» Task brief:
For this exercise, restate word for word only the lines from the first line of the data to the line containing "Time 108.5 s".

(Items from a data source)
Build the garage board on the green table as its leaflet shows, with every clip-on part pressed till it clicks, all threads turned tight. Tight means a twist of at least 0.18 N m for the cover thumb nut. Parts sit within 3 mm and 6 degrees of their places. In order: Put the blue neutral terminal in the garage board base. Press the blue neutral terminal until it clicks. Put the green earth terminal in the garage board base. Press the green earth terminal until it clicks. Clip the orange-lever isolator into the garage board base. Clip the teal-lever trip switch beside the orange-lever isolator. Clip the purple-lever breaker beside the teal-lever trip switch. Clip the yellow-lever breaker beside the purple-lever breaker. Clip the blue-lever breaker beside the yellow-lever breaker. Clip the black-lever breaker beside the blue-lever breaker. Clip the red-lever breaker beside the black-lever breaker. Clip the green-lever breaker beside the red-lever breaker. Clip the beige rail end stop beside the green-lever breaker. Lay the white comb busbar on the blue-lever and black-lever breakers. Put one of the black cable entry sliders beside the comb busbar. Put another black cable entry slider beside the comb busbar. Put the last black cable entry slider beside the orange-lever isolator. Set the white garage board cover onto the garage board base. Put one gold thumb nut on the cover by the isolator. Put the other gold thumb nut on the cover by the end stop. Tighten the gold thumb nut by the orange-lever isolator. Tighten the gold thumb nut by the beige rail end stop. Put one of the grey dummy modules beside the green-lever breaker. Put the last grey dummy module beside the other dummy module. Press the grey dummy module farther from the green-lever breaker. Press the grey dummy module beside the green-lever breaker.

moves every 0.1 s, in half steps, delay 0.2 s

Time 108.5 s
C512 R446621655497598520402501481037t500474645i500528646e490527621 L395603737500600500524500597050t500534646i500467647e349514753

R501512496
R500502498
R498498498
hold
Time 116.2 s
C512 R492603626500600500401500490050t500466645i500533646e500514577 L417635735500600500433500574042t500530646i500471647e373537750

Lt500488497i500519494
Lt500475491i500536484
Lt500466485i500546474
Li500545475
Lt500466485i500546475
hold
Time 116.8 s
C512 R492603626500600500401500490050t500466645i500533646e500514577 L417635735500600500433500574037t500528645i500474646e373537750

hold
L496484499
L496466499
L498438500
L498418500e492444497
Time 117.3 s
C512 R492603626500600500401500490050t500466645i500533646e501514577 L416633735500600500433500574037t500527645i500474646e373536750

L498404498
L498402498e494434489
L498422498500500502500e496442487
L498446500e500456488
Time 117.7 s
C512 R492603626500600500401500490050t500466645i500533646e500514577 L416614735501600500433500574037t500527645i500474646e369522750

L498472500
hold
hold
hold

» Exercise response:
Build the garage board on the green table as its leaflet shows, with every clip-on part pressed till it clicks, all threads turned tight. Tight means a twist of at least 0.18 N m for the cover thumb nut. Parts sit within 3 mm and 6 degrees of their places. In order: Put the blue neutral terminal in the garage board base. Press the blue neutral terminal until it clicks. Put the green earth terminal in the garage board base. Press the green earth terminal until it clicks. Clip the orange-lever isolator into the garage board base. Clip the teal-lever trip switch beside the orange-lever isolator. Clip the purple-lever breaker beside the teal-lever trip switch. Clip the yellow-lever breaker beside the purple-lever breaker. Clip the blue-lever breaker beside the yellow-lever breaker. Clip the black-lever breaker beside the blue-lever breaker. Clip the red-lever breaker beside the black-lever breaker. Clip the green-lever breaker beside the red-lever breaker. Clip the beige rail end stop beside the green-lever breaker. Lay the white comb busbar on the blue-lever and black-lever breakers. Put one of the black cable entry sliders beside the comb busbar. Put another black cable entry slider beside the comb busbar. Put the last black cable entry slider beside the orange-lever isolator. Set the white garage board cover onto the garage board base. Put one gold thumb nut on the cover by the isolator. Put the other gold thumb nut on the cover by the end stop. Tighten the gold thumb nut by the orange-lever isolator. Tighten the gold thumb nut by the beige rail end stop. Put one of the grey dummy modules beside the green-lever breaker. Put the last grey dummy module beside the other dummy module. Press the grey dummy module farther from the green-lever breaker. Press the grey dummy module beside the green-lever breaker.

moves every 0.1 s, in half steps, delay 0.2 s

Time 108.5 s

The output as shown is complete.